I have following third order polynomial equation $$x^3+x^2-x\log(t)+1-\log(t)=0$$ I want to know how to show that if $|\log(t)|>>1$ then the solution of above equation is $x=1$. I will be very thankful to you for your help in this regard.

Answer 1

Divide through by $\log (t)$, and let $\epsilon = \frac{1}{\log t}$, so that the equation becomes

\begin{equation*} \epsilon (x^3 + x^2 + 1) - x - 1 = 0. \end{equation*}

For $\epsilon = 0$, this equation has solution $x = -1$. By the implicit function theorem, for small $\epsilon$, this equation has solution $x = -1 + O(\epsilon)$. So for sufficiently large $t$, we have a solution

\begin{equation*} x = -1 + O\left(\frac{1}{\log t}\right). \end{equation*}

Answer 2

You can't?

Let $\log t = 3$, then the real root of $$ x^3 + x^2 -3 x -2 = 0 $$ is $x = -2$.

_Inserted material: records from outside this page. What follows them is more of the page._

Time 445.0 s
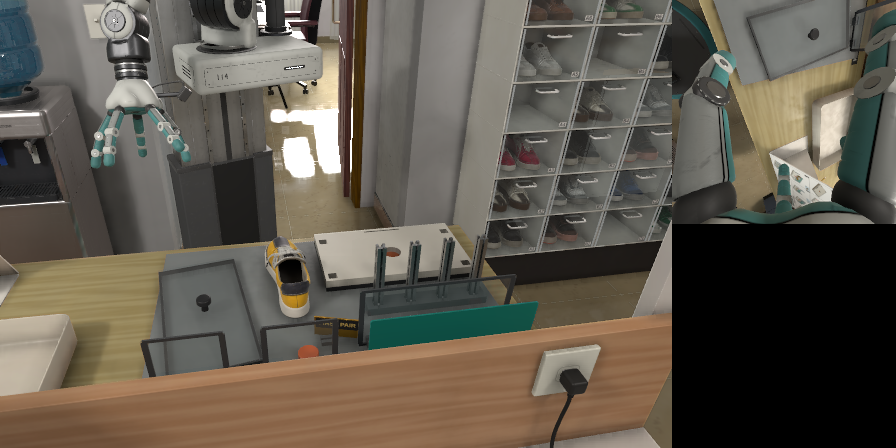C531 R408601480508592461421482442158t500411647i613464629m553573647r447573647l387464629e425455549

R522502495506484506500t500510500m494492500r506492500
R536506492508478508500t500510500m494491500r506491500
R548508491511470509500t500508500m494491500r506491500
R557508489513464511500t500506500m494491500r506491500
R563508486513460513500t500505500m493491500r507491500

Let $t = 10^{10}$, then $\ln t = 23.0\dots$ and the real roots of your polynomial are $-4.825\dots$, $-0.954\dots$, and $4.780\dots$.

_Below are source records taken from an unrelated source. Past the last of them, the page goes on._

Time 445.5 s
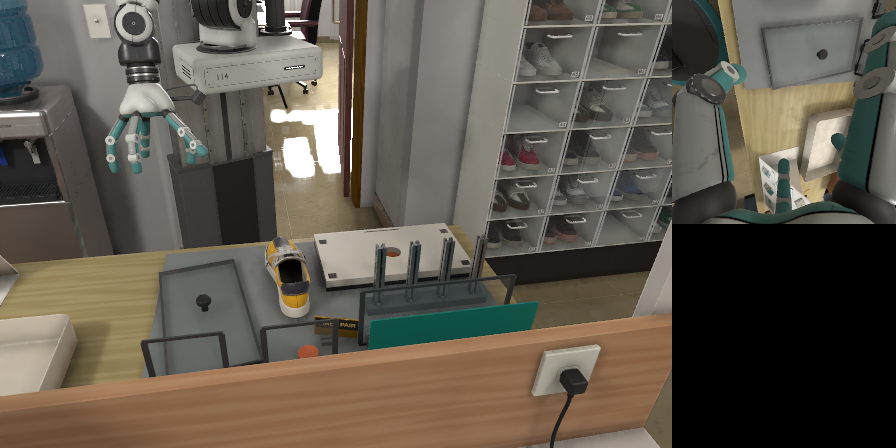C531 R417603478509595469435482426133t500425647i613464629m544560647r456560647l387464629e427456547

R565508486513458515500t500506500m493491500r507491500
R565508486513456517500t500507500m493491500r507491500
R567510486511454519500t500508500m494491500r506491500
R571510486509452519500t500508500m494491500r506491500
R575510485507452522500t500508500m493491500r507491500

In short, taking $t$ large makes $\ln t$ large, but you aren't going to get a root near $1$. (In fact, by Descartes rule of signs, there is only one positive real root and either zero or two negative real roots. The positive real root slowly increases as $t$ increases.)

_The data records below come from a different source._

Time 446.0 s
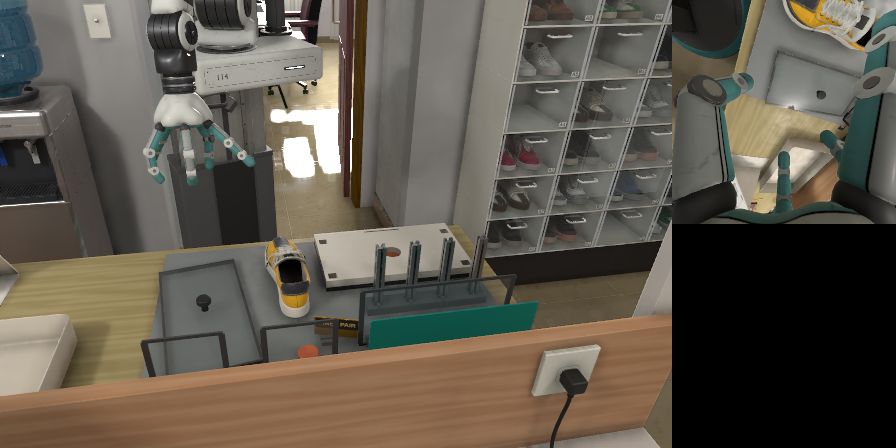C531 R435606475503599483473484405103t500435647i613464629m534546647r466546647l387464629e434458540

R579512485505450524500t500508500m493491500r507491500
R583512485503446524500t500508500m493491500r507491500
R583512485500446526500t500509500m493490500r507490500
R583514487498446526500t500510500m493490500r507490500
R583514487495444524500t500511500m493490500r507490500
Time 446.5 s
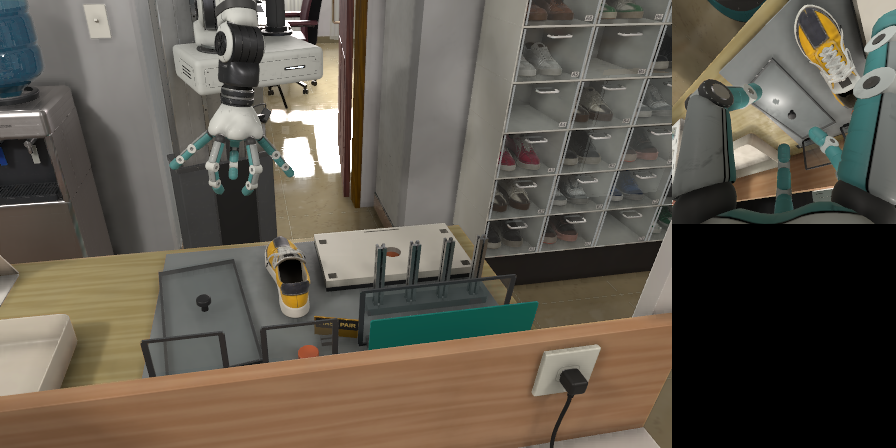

On the other hand, if we go to tiny $t$s, so that $-\log(t) \gg 1$, we get one real root very near $x = -1$ (and two complex roots which are very nearly purely imaginary), but this also is not near $x = 1$. To show that there is a root near $x = -1$. Let $f(x) = x^3 + x^2 - x \ln t + 1 - \ln t$. Then (all these decimals are exact numbers, not approximations) $$f(-1.1) = 0.879 + \frac{1}{10}\ln t $$ and $$f(-0.9) = 1.081 - \frac{1}{10} \ln t \text{.} $$ If $\frac{1}{10}\ln t < -0.869$, $f(-1.1) < 0$. This implies $\ln t < -8.79$. If $\frac{1}{10}\ln t < 1.081$, $f(0.9) >0$. This implies $\ln t < 10.81$. So if both inequalities are satisfied, there is a sign change in $f$ between $-1.1$ and $-0.9$, so $f$ has a root near $-1$. The two inequalities for $\ln t$ are satisfied if $\ln t < -8.79 < 10.81$, which is true when $0 < t < \mathrm{e}^{-8.79} = 1.522\dots \times 10^{-4}$.

What is $f$ doing near $1$?
$$ f(1) = 1 + 1 - \ln t + 1 - \ln t = 3-2 \ln t \text{.} $$ This is near zero when $\ln t$ is near $3/2$, but not for extremely large or small values of $\ln t$ (or of $t$).